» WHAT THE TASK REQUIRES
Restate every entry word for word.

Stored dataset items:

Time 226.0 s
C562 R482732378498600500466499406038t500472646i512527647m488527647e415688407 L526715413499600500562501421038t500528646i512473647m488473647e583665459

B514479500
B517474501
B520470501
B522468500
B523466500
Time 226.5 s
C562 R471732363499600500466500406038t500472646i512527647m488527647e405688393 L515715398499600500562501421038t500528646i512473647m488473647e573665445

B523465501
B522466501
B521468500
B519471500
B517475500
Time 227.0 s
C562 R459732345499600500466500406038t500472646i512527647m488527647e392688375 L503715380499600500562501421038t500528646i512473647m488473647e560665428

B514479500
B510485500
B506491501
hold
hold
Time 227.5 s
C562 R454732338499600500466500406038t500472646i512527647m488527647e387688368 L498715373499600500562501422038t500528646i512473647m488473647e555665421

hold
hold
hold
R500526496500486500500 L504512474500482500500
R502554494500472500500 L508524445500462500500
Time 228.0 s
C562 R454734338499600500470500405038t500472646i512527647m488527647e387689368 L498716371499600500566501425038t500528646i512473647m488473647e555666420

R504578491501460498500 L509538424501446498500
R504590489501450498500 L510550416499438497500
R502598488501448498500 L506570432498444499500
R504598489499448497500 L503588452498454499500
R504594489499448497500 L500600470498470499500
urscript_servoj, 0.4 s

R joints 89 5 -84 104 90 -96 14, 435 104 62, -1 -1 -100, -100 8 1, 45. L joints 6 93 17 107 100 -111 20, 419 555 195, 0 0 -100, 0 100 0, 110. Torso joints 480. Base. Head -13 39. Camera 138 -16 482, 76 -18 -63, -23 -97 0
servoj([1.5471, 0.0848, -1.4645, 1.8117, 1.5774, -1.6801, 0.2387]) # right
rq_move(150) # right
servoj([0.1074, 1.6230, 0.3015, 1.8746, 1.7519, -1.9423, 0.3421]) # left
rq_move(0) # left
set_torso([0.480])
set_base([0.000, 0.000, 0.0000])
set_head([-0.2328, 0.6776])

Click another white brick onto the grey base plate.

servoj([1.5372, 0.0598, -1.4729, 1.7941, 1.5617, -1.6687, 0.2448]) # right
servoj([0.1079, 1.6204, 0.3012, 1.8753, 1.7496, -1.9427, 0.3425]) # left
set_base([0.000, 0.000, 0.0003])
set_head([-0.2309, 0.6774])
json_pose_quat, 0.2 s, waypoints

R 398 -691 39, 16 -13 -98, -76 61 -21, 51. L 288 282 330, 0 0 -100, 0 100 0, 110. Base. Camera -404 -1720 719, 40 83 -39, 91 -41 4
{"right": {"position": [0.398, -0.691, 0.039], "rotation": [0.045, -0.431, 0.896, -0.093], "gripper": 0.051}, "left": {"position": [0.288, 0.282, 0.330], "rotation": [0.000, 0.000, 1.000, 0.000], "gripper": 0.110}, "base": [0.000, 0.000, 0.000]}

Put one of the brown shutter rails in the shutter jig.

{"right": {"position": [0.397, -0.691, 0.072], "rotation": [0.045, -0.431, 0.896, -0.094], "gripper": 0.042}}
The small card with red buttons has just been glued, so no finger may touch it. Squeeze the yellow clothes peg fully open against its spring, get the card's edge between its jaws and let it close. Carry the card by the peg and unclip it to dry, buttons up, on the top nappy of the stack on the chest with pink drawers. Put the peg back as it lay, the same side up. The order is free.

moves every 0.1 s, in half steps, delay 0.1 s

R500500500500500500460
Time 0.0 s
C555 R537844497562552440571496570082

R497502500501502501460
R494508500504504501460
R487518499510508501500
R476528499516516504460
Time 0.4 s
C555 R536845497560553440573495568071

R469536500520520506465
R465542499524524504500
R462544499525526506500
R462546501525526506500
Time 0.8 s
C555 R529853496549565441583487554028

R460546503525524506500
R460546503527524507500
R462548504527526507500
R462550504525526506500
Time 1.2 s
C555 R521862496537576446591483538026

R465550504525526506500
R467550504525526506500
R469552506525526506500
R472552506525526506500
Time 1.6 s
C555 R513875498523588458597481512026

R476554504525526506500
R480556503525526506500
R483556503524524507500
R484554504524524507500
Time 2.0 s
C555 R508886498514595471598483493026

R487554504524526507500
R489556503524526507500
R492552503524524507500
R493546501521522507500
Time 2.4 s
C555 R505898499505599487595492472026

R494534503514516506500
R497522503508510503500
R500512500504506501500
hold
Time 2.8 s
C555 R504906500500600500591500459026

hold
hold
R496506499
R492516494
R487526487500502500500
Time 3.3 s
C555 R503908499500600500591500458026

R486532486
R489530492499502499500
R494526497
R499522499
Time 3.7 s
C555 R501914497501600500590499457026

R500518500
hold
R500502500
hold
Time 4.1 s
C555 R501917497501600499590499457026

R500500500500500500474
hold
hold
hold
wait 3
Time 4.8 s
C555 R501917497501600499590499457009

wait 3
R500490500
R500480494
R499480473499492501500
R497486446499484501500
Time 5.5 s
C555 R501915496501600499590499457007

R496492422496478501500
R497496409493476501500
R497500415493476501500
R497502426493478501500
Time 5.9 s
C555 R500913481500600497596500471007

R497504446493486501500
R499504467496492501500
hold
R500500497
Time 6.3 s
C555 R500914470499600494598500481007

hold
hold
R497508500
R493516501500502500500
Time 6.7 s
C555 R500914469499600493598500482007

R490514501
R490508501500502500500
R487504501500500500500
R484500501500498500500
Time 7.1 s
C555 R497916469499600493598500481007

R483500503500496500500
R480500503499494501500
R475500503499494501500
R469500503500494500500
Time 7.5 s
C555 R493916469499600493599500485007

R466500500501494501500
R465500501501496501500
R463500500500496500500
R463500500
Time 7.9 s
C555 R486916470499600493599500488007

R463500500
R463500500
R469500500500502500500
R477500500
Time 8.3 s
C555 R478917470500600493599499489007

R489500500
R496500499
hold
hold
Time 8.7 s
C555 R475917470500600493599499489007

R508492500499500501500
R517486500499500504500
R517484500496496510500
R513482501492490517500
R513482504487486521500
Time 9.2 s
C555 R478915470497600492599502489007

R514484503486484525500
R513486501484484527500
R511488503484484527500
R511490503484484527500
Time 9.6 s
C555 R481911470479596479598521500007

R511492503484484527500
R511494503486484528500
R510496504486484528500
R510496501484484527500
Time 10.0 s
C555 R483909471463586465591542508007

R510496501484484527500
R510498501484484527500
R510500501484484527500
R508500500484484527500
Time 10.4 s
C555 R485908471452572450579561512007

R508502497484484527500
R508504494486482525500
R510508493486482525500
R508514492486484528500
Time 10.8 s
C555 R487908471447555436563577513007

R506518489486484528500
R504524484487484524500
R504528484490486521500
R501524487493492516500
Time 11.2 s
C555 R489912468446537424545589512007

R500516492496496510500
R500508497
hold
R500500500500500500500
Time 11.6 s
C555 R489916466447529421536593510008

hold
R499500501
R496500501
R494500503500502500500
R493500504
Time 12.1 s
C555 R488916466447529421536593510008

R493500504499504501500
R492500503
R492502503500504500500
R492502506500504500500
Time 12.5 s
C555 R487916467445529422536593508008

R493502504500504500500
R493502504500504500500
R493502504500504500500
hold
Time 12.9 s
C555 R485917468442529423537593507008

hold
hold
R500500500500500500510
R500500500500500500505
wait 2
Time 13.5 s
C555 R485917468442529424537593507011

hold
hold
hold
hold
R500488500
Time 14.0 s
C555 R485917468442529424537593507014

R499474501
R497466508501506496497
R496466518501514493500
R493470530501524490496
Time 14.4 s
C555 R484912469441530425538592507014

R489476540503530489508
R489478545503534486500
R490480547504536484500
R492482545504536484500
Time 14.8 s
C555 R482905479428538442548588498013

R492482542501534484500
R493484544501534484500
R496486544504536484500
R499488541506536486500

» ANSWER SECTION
Time 226.0 s
C562 R482732378498600500466499406038t500472646i512527647m488527647e415688407 L526715413499600500562501421038t500528646i512473647m488473647e583665459

B514479500
B517474501
B520470501
B522468500
B523466500
Time 226.5 s
C562 R471732363499600500466500406038t500472646i512527647m488527647e405688393 L515715398499600500562501421038t500528646i512473647m488473647e573665445

B523465501
B522466501
B521468500
B519471500
B517475500
Time 227.0 s
C562 R459732345499600500466500406038t500472646i512527647m488527647e392688375 L503715380499600500562501421038t500528646i512473647m488473647e560665428

B514479500
B510485500
B506491501
hold
hold
Time 227.5 s
C562 R454732338499600500466500406038t500472646i512527647m488527647e387688368 L498715373499600500562501422038t500528646i512473647m488473647e555665421

hold
hold
hold
R500526496500486500500 L504512474500482500500
R502554494500472500500 L508524445500462500500
Time 228.0 s
C562 R454734338499600500470500405038t500472646i512527647m488527647e387689368 L498716371499600500566501425038t500528646i512473647m488473647e555666420

R504578491501460498500 L509538424501446498500
R504590489501450498500 L510550416499438497500
R502598488501448498500 L506570432498444499500
R504598489499448497500 L503588452498454499500
R504594489499448497500 L500600470498470499500
urscript_servoj, 0.4 s

R joints 89 5 -84 104 90 -96 14, 435 104 62, -1 -1 -100, -100 8 1, 45. L joints 6 93 17 107 100 -111 20, 419 555 195, 0 0 -100, 0 100 0, 110. Torso joints 480. Base. Head -13 39. Camera 138 -16 482, 76 -18 -63, -23 -97 0
servoj([1.5471, 0.0848, -1.4645, 1.8117, 1.5774, -1.6801, 0.2387]) # right
rq_move(150) # right
servoj([0.1074, 1.6230, 0.3015, 1.8746, 1.7519, -1.9423, 0.3421]) # left
rq_move(0) # left
set_torso([0.480])
set_base([0.000, 0.000, 0.0000])
set_head([-0.2328, 0.6776])

Click another white brick onto the grey base plate.

servoj([1.5372, 0.0598, -1.4729, 1.7941, 1.5617, -1.6687, 0.2448]) # right
servoj([0.1079, 1.6204, 0.3012, 1.8753, 1.7496, -1.9427, 0.3425]) # left
set_base([0.000, 0.000, 0.0003])
set_head([-0.2309, 0.6774])
json_pose_quat, 0.2 s, waypoints

R 398 -691 39, 16 -13 -98, -76 61 -21, 51. L 288 282 330, 0 0 -100, 0 100 0, 110. Base. Camera -404 -1720 719, 40 83 -39, 91 -41 4
{"right": {"position": [0.398, -0.691, 0.039], "rotation": [0.045, -0.431, 0.896, -0.093], "gripper": 0.051}, "left": {"position": [0.288, 0.282, 0.330], "rotation": [0.000, 0.000, 1.000, 0.000], "gripper": 0.110}, "base": [0.000, 0.000, 0.000]}

Put one of the brown shutter rails in the shutter jig.

{"right": {"position": [0.397, -0.691, 0.072], "rotation": [0.045, -0.431, 0.896, -0.094], "gripper": 0.042}}
The small card with red buttons has just been glued, so no finger may touch it. Squeeze the yellow clothes peg fully open against its spring, get the card's edge between its jaws and let it close. Carry the card by the peg and unclip it to dry, buttons up, on the top nappy of the stack on the chest with pink drawers. Put the peg back as it lay, the same side up. The order is free.

moves every 0.1 s, in half steps, delay 0.1 s

R500500500500500500460
Time 0.0 s
C555 R537844497562552440571496570082

R497502500501502501460
R494508500504504501460
R487518499510508501500
R476528499516516504460
Time 0.4 s
C555 R536845497560553440573495568071

R469536500520520506465
R465542499524524504500
R462544499525526506500
R462546501525526506500
Time 0.8 s
C555 R529853496549565441583487554028

R460546503525524506500
R460546503527524507500
R462548504527526507500
R462550504525526506500
Time 1.2 s
C555 R521862496537576446591483538026

R465550504525526506500
R467550504525526506500
R469552506525526506500
R472552506525526506500
Time 1.6 s
C555 R513875498523588458597481512026

R476554504525526506500
R480556503525526506500
R483556503524524507500
R484554504524524507500
Time 2.0 s
C555 R508886498514595471598483493026

R487554504524526507500
R489556503524526507500
R492552503524524507500
R493546501521522507500
Time 2.4 s
C555 R505898499505599487595492472026

R494534503514516506500
R497522503508510503500
R500512500504506501500
hold
Time 2.8 s
C555 R504906500500600500591500459026

hold
hold
R496506499
R492516494
R487526487500502500500
Time 3.3 s
C555 R503908499500600500591500458026

R486532486
R489530492499502499500
R494526497
R499522499
Time 3.7 s
C555 R501914497501600500590499457026

R500518500
hold
R500502500
hold
Time 4.1 s
C555 R501917497501600499590499457026

R500500500500500500474
hold
hold
hold
wait 3
Time 4.8 s
C555 R501917497501600499590499457009

wait 3
R500490500
R500480494
R499480473499492501500
R497486446499484501500
Time 5.5 s
C555 R501915496501600499590499457007

R496492422496478501500
R497496409493476501500
R497500415493476501500
R497502426493478501500
Time 5.9 s
C555 R500913481500600497596500471007

R497504446493486501500
R499504467496492501500
hold
R500500497
Time 6.3 s
C555 R500914470499600494598500481007

hold
hold
R497508500
R493516501500502500500
Time 6.7 s
C555 R500914469499600493598500482007

R490514501
R490508501500502500500
R487504501500500500500
R484500501500498500500
Time 7.1 s
C555 R497916469499600493598500481007

R483500503500496500500
R480500503499494501500
R475500503499494501500
R469500503500494500500
Time 7.5 s
C555 R493916469499600493599500485007

R466500500501494501500
R465500501501496501500
R463500500500496500500
R463500500
Time 7.9 s
C555 R486916470499600493599500488007

R463500500
R463500500
R469500500500502500500
R477500500
Time 8.3 s
C555 R478917470500600493599499489007

R489500500
R496500499
hold
hold
Time 8.7 s
C555 R475917470500600493599499489007

R508492500499500501500
R517486500499500504500
R517484500496496510500
R513482501492490517500
R513482504487486521500
Time 9.2 s
C555 R478915470497600492599502489007

R514484503486484525500
R513486501484484527500
R511488503484484527500
R511490503484484527500
Time 9.6 s
C555 R481911470479596479598521500007

R511492503484484527500
R511494503486484528500
R510496504486484528500
R510496501484484527500
Time 10.0 s
C555 R483909471463586465591542508007

R510496501484484527500
R510498501484484527500
R510500501484484527500
R508500500484484527500
Time 10.4 s
C555 R485908471452572450579561512007

R508502497484484527500
R508504494486482525500
R510508493486482525500
R508514492486484528500
Time 10.8 s
C555 R487908471447555436563577513007

R506518489486484528500
R504524484487484524500
R504528484490486521500
R501524487493492516500
Time 11.2 s
C555 R489912468446537424545589512007

R500516492496496510500
R500508497
hold
R500500500500500500500
Time 11.6 s
C555 R489916466447529421536593510008

hold
R499500501
R496500501
R494500503500502500500
R493500504
Time 12.1 s
C555 R488916466447529421536593510008

R493500504499504501500
R492500503
R492502503500504500500
R492502506500504500500
Time 12.5 s
C555 R487916467445529422536593508008

R493502504500504500500
R493502504500504500500
R493502504500504500500
hold
Time 12.9 s
C555 R485917468442529423537593507008

hold
hold
R500500500500500500510
R500500500500500500505
wait 2
Time 13.5 s
C555 R485917468442529424537593507011

hold
hold
hold
hold
R500488500
Time 14.0 s
C555 R485917468442529424537593507014

R499474501
R497466508501506496497
R496466518501514493500
R493470530501524490496
Time 14.4 s
C555 R484912469441530425538592507014

R489476540503530489508
R489478545503534486500
R490480547504536484500
R492482545504536484500
Time 14.8 s
C555 R482905479428538442548588498013

R492482542501534484500
R493484544501534484500
R496486544504536484500
R499488541506536486500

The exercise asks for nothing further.